Remember back when it was fun to talk about The Number.

The Number is the amount of money required to retire comfortably. It was taken from the title of an Esquire book in 2006. In those pre-crash days of giddy excitement, everyone seemed to be talking about figures. $1 million, $5,000,000, and even acting like it would be easy to reach that level if they only gave up one Grande Cafe Vanilla Frappuccino per week.

Needless to state, things have changed a lot since then. However, Power Ball’s 1-in-175,000,000 odds of winning are not worth it. Therefore, you need to make sure that you have as much money as possible. imperative.

“One of the best pieces of advice we give clients is to keep it simple,” says Elaine Smith, master tax advisor at H&R Block, the giant tax preparation firm (www.hrblock.com

It is so simple! It’s so easy!

* Make automatic contributions to 401(k)s. We now know what can happen if you let market fluctuations spook your use of this convenient savings vehicle.
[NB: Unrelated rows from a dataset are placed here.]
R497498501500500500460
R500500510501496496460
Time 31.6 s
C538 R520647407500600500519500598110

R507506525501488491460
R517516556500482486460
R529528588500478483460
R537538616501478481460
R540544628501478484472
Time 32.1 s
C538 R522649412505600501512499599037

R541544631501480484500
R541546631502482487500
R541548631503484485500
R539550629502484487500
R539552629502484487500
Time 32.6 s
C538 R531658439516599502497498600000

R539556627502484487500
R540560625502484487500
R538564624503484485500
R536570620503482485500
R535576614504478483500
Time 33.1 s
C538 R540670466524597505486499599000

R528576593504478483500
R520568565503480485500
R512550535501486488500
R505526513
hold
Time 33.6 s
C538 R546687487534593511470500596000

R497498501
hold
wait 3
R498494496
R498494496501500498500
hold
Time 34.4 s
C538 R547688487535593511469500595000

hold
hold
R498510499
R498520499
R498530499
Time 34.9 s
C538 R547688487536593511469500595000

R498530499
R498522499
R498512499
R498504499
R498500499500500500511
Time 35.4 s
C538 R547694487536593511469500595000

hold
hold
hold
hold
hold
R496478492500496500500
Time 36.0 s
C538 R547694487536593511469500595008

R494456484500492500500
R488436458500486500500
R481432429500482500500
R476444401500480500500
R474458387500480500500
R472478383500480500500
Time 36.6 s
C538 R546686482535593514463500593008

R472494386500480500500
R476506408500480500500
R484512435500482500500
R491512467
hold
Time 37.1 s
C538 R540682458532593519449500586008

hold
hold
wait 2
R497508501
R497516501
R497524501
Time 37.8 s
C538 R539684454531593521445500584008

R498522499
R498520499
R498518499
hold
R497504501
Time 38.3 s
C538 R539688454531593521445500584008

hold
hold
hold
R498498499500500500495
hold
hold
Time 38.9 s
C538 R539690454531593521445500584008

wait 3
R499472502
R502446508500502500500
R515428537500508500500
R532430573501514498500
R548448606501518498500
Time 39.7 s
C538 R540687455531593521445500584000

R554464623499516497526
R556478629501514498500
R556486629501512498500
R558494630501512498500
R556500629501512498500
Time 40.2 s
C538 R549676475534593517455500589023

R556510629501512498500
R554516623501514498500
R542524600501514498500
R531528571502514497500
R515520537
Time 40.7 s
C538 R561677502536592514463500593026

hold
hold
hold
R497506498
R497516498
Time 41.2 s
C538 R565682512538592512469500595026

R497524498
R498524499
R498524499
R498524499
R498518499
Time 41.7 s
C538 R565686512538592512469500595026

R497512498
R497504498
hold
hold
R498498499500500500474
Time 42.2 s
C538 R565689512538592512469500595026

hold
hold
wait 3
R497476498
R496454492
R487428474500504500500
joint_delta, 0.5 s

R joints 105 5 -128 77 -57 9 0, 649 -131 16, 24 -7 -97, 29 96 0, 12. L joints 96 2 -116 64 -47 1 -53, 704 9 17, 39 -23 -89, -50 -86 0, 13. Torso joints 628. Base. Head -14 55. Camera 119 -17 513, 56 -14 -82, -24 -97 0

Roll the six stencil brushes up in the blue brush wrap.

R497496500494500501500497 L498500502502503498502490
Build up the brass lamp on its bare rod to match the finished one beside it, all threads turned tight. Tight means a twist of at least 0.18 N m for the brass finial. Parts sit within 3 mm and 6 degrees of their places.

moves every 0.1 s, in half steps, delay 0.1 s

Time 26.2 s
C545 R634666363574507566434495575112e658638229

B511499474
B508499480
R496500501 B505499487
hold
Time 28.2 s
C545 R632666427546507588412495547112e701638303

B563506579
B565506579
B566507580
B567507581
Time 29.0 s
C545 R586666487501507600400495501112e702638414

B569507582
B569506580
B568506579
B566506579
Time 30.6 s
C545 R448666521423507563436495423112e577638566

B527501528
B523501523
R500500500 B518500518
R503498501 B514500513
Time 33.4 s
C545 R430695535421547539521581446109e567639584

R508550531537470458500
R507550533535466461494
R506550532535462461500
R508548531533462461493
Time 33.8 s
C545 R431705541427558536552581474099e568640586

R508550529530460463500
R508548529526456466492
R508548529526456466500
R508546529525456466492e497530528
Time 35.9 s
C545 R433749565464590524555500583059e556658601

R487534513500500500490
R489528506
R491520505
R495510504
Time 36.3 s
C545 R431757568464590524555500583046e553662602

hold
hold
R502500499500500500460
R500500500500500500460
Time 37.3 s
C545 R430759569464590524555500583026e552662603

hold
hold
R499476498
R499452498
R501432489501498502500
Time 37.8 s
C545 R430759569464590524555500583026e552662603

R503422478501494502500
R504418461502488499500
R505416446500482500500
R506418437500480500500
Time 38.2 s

Fidelity invested millions of accounts to find that investors who sold all their stock allocations between October 1, 2008. and March 31, 2009. (the market crash) and kept their money out of stocks through the big upswing of June 30, 2011, saw an average increase in their account balances of just 2 percent. This compares to a 50 percent average increase for investors who used a continuous allocation strategy which included stocks.

* Don’t squander your raise. According to Hay Group Consulting, the average increase last year was 2.8 per cent. Let’s say your salary is $50,000. This would be a $1400 increase or $26.92 per semaine. Based on an average annual return of 8 percent, that amount would have grown to $3,108 if it was put into an IRA. “It’s all about delaying immediate rewards on things like your fifth pair of designer jeans,”Smith.

* Invest your tax refund. Last year’s average refund was $2,913. The average refund was $2,913.

* Take advantage of new fee disclosures. New law will require greater transparency in 401(k), plans. Why wait? But why wait?